Age: “Whatever age you want me to be.”
Hometown: New York City. Born in Crown Heights, Brooklyn, Douglas now lives in Harlem.
Currently: Starring as Sebastian, Ariel's crustacean confidante in Disney's hit Broadway musical The Little Mermaid.
Life’s a Beach and Then You Dance: The son of Panamanian parents, Douglas spent most of his wonder years in a single-parent household on Coney Island. “My parents split when I was five, and my mother bought a place there,” he says. “We’d get up, go to the beach, go swimming. Everybody called it Florida.” Thanks to Mom’s love for the arts, Rogelio heard his calling at age eight. “We went to a friend’s recital and I saw this guy onstage tap dancing. I idolized him and wanted to be like him and Sammy Davis Jr.” Mom funded dance classes, and the young hoofer's instructors urged him to study ballet. “I was like, ‘No, I wanna do the jazz thing!’ They asked that dancer [I admired] to come talk to me. He said ballet was really important, that he took it and played football, too, and I was like ohhhhh-kay.”
By junior high, Douglas had become a triple-threat performer, which helped him win a spot at LaGuardia Arts High School made famous by Fame. The school attracted talent scouts ranging from the New York City Opera to platinum-selling pop stars. “I got picked as a backup singer for Mariah Carey’s Fantasy special,” he says, referring to the diva’s televised 1995 concert at Madison Square Garden. Dad was largely M.I.A. at this point, floating in and out of Douglas’ life and making one thing clear: “He was very machismo, very Spanish, and didn’t want his son to dance. It was all, ‘Go to school, get good grades. Become a lawyer, make money.’” Mom didn’t completely disagree. “Oh, she was thought it was a phase, too,” he says, laughing.
Testing the Waters:
Fish on Dry Land: Before long, Douglas landed his first summer-stock gigs, performing in Annie Get Your Gun and Oklahoma! at the Mac-Haydn Theatre in Chatham, NY. Being the only guy backstage who listened to A Tribe Called Quest and Busta Rhymes, he felt like the odd bird in the flock. “I was the hip-hop person,” he remembers. “Everyone else wanted to talk about Ethel Merman, and I was like, ‘So how ’bout those Knicks?’” He laughs. “But it all fit when we got onstage. We all had this common goal and love, to put on a show and do it as best as we can. Theater was one place where I found solace.”

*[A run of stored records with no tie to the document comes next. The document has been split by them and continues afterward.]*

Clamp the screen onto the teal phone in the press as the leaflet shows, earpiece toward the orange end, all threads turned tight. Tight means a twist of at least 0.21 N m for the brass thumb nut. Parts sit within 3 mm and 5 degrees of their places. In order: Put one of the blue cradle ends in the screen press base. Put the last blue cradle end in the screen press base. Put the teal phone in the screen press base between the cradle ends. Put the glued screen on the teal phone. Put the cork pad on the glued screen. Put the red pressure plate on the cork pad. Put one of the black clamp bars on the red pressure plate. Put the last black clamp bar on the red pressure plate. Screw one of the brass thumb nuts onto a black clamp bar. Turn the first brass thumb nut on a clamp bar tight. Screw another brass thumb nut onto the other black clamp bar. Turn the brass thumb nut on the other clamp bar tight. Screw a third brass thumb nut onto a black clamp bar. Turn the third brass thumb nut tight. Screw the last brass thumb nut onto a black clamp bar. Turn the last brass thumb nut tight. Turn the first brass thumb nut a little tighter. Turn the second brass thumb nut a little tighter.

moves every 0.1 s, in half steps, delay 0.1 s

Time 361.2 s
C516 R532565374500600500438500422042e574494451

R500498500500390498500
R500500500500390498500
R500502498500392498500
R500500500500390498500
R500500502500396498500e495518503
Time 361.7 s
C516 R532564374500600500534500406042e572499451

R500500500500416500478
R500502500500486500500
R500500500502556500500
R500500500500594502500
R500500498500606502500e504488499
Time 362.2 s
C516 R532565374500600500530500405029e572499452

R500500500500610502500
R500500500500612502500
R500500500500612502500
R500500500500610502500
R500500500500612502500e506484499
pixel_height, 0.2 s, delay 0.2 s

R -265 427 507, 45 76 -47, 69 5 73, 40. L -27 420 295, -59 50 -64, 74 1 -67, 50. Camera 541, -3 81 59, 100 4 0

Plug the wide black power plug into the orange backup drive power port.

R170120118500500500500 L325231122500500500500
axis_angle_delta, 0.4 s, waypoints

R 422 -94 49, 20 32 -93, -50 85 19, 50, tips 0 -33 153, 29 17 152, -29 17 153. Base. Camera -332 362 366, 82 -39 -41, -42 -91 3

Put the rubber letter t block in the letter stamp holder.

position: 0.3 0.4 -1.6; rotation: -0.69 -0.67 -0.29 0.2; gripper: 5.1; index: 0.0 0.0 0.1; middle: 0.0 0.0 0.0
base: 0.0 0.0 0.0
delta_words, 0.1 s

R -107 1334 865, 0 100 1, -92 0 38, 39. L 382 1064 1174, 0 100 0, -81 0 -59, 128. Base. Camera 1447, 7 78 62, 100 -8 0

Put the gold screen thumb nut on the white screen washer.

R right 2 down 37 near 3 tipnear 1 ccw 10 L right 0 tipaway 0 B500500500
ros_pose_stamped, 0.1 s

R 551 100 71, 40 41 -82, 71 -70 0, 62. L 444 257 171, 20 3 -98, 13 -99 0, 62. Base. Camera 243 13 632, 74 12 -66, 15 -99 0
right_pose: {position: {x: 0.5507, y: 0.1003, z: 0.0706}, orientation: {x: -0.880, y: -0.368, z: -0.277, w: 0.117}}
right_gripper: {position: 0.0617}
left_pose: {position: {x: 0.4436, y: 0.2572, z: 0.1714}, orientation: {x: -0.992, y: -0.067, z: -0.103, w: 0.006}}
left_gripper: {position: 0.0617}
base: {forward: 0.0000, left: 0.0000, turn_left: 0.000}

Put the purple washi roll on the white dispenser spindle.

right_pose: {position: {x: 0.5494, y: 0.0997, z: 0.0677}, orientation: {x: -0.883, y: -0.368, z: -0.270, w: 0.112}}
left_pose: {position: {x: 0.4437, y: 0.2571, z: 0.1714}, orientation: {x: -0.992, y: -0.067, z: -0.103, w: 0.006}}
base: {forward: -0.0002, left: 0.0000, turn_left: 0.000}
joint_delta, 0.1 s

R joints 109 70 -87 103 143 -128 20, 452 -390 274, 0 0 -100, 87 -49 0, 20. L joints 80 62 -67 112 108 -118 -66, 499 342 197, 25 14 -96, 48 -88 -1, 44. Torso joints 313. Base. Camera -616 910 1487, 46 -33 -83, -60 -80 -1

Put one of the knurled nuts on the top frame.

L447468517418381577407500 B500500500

A River Runs Through It: Offered a job at a retro-hip supper club in Chicago called the Black Orchid, Douglas relocated and began living the lush life—tap dancing in front of an orchestra, opening for Tito Puente and Jennifer Holliday. Then the Riverdance team called, and the boy from Brooklyn was off through Europe and China, then back to New York for a few nights on Broadway. “But I don’t consider that a debut,” he maintains. The work was grueling, “very strenuous on the body, and they don’t have understudies. So if you hurt yourself, you needed to go on anyway. They just reshuffled everybody so you’d be in the back or off to the side.” The jig was up when Douglas tore ligaments in his ankle, and he settled in back home for some r&r. “And a lot of Hostess cupcakes,” he adds.
What a Catch! Packing on the pounds while serving as a judge at dance competitions, Douglas decided to slim down and get back to what he loved. He landed parts in Celia, the 2007 off-Broadway musical about salsa singer Celia Cruz, and joined Holliday in the 25th anniversary staging of Dreamgirls in Atlanta before getting cast as the standby for Benny in In the Heights. “Everybody wants that Rent moment, to be part of something that’s new and youthful,” Douglas says. “For me, it was a fantasy come true to have it include hip-hop, salsa and all the music I listened to while growing up. It was like, ‘We get to do this on Broadway, for real?’” Even better, choreographer Andy Blankenbuehler set aside several spots for ensemble players to do their own thing. “We were all like, ‘Just let loose? You mean we get to freestyle on a Broadway stage and it’s okay?’” He laughs. “That was exciting.”
20,000 Big Leagues Under the Sea: Meanwhile, Disney’s The Little Mermaid was becoming a hit right across the street, and Douglas was tapped to replace Tituss Burgess as the loyal crab who delivers the show’s two big numbers, “Under the Sea” and “Kiss the Girl.” A month into his run, he’s got Sebastian’s crab-walk down pat and even loosened up the choreography: “They’ve let me add movement to ‘Under the Sea,’ as much as the costume will allow.” Another personal touch is noticeable in Sebastian’s accent. “When he’s with Ariel, his guard’s down and he sounds more Caribbean-Spanish, almost Jamaican,” he explains. “But when the king comes, his voice takes on the accent you’d hear in Brixton, London, where a lot of Colombians live. They’re from Jamaica, too, but they have an English accent. And Sebastian can’t sound too street when he’s talking to the king!”